Non-coding regions contain…

• Introns: spliced out because do not contain DNA sequence
• Regulatory information: promoter or terminator sequence

Question 3

What is the start and end of a gene? Which of the regulatory information is found on each end?

Answer 3

Start: 5’ end
- Promoter sequence found

End: 3’ end
- Terminator sequence found

Question 4

Define allele

Answer 4

Variant form of a gene that is created by a mutation in the DNA sequence (ex. considered alleles if genes are NOT 100% identical from mother and father)

Question 5

What is the difference between a polymorphism and a mutation?

Answer 5

Polymorphism: common variants in DNA sequence - occur in over 1% of population

Mutation: very rare change in DNA sequence of an individual

Question 6

What are the two types of polymorphisms?

Answer 6

• SNPs (Single Nucleotide Polymorphisms): single base change; reason for much of the variation found between individuals (i.e. height, skin color, etc)
• Repeat Polymorphism: repeat segments of a sequence that are common and inherited; vary in the number of repeats of a specific sequence

Question 7

What are the three classifications of Repeat Polymorphisms, and how many base pairs are typically repeated with each?

Answer 7

• STRPs (Short Tandem Repeat Polymorphisms: 2-5 base pairs repeated
• VNTRs (Variable Number Tandem Repeats): 14-500 base pairs repeated
• CNVs (Copy Number Variations): over 1000-2 million base pairs repeated

Question 8

What can examination of Repeat Polymorphisms be used for? Which classification of Repeat Polymorphisms is most often used?

Answer 8

Molecular Fingerprinting can be used to examine the number of repeats of a sequence, then use this information for identification
- Examples are paternity testing and CODIS

Variable Number Tandem Repeats are often used (4-500 base pairs repeated)

Question 9

What are the three primary types of mutations? Describe each

Answer 9

• Point mutation: base substitution
• Insertion mutation: 1+ base pairs added
• Deletion mutation: 1+ base pairs removed

Question 10

What are the two cell types that mutations can be found in? Which can be passed onto future generations?

Answer 10

• Germline cells (gametes): CAN be passed on to next generation
• Somatic cells (all other cells): can NOT be passed on

Question 11

What are the three types of point mutations? Describe each

Answer 11

• Missense mutation: wrong amino acid added
• Nonsense mutation: new stop codon added (early termination)
• Silent mutation: base change that does not change the amino acid

Question 12

What are the two types of insertion/deletion mutations?
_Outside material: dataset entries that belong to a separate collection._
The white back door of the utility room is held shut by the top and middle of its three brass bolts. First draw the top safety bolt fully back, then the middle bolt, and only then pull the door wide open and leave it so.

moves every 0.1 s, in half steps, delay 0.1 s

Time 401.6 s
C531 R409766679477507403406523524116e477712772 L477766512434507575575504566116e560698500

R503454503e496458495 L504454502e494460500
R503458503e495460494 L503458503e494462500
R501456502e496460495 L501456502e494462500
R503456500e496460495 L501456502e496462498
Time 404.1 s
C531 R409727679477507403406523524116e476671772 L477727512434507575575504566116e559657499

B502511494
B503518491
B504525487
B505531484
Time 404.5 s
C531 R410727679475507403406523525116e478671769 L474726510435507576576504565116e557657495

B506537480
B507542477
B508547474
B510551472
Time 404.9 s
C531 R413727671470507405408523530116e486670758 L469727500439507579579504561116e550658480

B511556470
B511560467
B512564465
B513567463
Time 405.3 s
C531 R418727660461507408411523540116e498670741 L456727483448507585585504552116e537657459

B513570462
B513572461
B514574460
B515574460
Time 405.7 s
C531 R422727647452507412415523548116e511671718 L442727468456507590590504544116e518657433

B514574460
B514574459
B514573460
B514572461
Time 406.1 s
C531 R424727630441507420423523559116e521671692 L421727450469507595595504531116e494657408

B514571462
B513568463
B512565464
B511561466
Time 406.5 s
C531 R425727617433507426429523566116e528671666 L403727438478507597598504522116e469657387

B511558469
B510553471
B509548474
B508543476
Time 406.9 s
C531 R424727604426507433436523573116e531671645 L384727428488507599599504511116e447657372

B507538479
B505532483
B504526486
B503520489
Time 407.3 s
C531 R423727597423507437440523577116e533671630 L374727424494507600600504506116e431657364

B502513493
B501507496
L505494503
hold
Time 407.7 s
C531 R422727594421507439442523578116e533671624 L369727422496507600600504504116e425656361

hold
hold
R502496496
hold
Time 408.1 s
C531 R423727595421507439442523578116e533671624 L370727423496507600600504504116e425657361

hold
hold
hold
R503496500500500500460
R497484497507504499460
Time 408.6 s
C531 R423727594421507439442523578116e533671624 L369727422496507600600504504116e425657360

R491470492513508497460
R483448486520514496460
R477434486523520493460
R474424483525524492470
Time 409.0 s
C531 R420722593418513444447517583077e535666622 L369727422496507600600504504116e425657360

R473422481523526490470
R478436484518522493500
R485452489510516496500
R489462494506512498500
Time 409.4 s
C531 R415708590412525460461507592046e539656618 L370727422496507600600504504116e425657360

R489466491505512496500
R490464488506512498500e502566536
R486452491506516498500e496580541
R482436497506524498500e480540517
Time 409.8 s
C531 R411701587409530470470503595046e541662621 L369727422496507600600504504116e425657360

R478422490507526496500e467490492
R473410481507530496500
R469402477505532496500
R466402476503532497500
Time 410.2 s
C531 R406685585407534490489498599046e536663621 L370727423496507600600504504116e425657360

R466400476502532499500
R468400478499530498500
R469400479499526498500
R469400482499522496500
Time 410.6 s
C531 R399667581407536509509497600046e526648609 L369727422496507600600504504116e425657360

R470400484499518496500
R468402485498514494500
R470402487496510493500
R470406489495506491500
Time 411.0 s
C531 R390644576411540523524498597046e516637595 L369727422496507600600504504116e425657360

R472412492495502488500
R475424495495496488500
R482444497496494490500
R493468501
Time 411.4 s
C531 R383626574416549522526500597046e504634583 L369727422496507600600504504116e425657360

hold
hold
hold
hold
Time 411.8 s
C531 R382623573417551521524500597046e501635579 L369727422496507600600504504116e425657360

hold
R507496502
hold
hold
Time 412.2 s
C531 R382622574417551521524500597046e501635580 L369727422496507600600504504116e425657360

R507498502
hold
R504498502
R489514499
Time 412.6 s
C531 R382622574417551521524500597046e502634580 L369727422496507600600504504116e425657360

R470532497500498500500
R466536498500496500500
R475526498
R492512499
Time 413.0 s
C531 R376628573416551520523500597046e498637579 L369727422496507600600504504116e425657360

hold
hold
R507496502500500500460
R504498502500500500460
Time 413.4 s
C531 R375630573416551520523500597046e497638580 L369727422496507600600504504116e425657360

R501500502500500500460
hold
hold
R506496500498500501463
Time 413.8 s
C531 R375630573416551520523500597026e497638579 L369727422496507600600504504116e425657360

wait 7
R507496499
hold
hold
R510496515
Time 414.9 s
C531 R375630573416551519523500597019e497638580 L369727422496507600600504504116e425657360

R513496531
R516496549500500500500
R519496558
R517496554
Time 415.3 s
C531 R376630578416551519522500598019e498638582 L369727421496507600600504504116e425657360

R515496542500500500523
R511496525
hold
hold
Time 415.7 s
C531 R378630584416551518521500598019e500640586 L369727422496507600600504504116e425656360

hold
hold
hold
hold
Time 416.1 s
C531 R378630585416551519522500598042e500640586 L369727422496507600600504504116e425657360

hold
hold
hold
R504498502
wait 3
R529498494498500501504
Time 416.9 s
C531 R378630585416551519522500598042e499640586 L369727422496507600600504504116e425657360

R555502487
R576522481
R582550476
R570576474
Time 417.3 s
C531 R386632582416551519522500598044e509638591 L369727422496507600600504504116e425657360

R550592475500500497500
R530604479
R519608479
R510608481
Describe each and the affect this may have on codon reading

Answer 12

• Frameshift mutation: insertion/deletion of 1-2 base pairs; all codons past the insertion/deletion point are read in the wrong frame
• In-frame mutation: insertion/deletion of 3 base pairs; extra AAs are added/deleted but remaining codons are read correctly

Question 13

What are the five effects of mutations? Describe each

Answer 13

• Lethal mutations: death during development of before reaching reproductive age
• Conditional mutations: disease symptoms only manifest under specific environmental conditions
• Loss-of-function mutations: partial or complete loss of gene function
• Gain-of-function mutations: increased protein activity, new protein function OR a protein being expressed in new cellular location (often negative)
• Dominant negative mutations: mutant gene allele produces a protein that interferes with the activity of the normal protein produced by the other allele

Question 14

What is the central dogma of biology?

Answer 14

DNA to RNA via transcription

RNA to protein via translation

Question 15

Describe the five features of double-stranded DNA

Answer 15

• 5’ end (contains a free terminal phosphate group)
• 3’ end (contains an -OH group)
• Antiparallel arrangement: 2 strands that run in opposite directions
• Phosphodiester backbone
• Hydrogen bonds between base pairs

Question 16

What is complementary base pairing and what two things does it ensure?

Answer 16

Complementary base pairing is hydrogen bonding between specific nucleic acid pairs

• Ensures double-stranded DNA can be duplicated during cell division
• Ensures that each strand of DNA can be used as a template for transcription of DNA to RNA

Question 17

What are the complementary base pairs found in DNA? What are the complementary base pairs found in RNA?

Answer 17

• DNA: A-T and C-G

- RNA: A-U and C-G

Question 18

How do restriction enzymes play a role in cloning genes?

Answer 18

Restriction enzymes are used to cleave specific sections of double-stranded DNA at specific sites, as well as use those same restriction enzymes to cleave specific sites of a DNA strand from another organism

Question 19

What are the three steps of making recombinant DNA? Describe each in detail

Answer 19

1. Digest: plasmid vector is digested with two different restriction enzymes to open it up and create 2 sticky ends; a foreign piece of DNA is also digested by the same two restriction enzymes to provide the same sticky ends on that DNA
2. Ligate: gene of interest is inserted into same spot on vector using sticky ends - Ligase seals the breaks in the phosphodiester bonds
3. Transform: introduce (transform) the recombinant plasmid into bacteria

Question 20

What is Gel Electrophoresis and how does this occur?

Answer 20

• Agarose is used to create gels, and an electrical field is added
• DNA is drawn to the positive end due to their negative phosphate backbone – DNA stops/separates depending on size as it goes down the field

Question 21

What does PCR stand for and what is this technique used for? Describe the process in four steps

Answer 21

PCR is Polymerase Chain Reaction and it is used to create more copies of a specific DNA segment

1. Denature: heat is used to denature (separate) double-stranded DNA
2. Anneal: complementary primers (forward and reverse) bind to their target regions in the denatured DNA
3. Elongate: heat-stable DNA polymerase is added to elongate the primers and complete new strands
4. Repeat for 20-35 cycles

Question 22

What does Reverse Transcriptase PCR measure?

Answer 22

Levels of mRNA transcription

Question 23

What is Next Generation Sequencing? What are the two types of structures evaluated? Describe this process in three steps (hint: be sure to differentiate the process depending on the structure being sequenced)

Answer 23

Next Generation Sequencing: collection of sequencing methods that can be performed simultaneously (high volume)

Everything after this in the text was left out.